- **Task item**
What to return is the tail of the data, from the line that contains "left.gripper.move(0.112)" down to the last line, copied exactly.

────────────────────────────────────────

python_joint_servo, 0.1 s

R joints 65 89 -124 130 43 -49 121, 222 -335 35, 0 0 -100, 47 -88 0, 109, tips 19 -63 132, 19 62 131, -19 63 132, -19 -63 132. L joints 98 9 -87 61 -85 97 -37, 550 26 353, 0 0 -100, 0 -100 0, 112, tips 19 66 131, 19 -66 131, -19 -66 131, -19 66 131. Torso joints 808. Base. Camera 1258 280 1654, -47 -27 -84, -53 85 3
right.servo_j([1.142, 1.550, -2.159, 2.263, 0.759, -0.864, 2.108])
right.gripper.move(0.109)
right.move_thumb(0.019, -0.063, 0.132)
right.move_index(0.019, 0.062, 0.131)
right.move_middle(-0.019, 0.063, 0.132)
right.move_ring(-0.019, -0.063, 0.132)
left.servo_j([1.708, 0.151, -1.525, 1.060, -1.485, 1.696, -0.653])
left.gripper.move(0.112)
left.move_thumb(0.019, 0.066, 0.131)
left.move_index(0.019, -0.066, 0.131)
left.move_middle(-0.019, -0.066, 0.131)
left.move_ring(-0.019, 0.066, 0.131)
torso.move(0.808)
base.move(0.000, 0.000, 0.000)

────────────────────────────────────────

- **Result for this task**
left.gripper.move(0.112)
left.move_thumb(0.019, 0.066, 0.131)
left.move_index(0.019, -0.066, 0.131)
left.move_middle(-0.019, -0.066, 0.131)
left.move_ring(-0.019, 0.066, 0.131)
torso.move(0.808)
base.move(0.000, 0.000, 0.000)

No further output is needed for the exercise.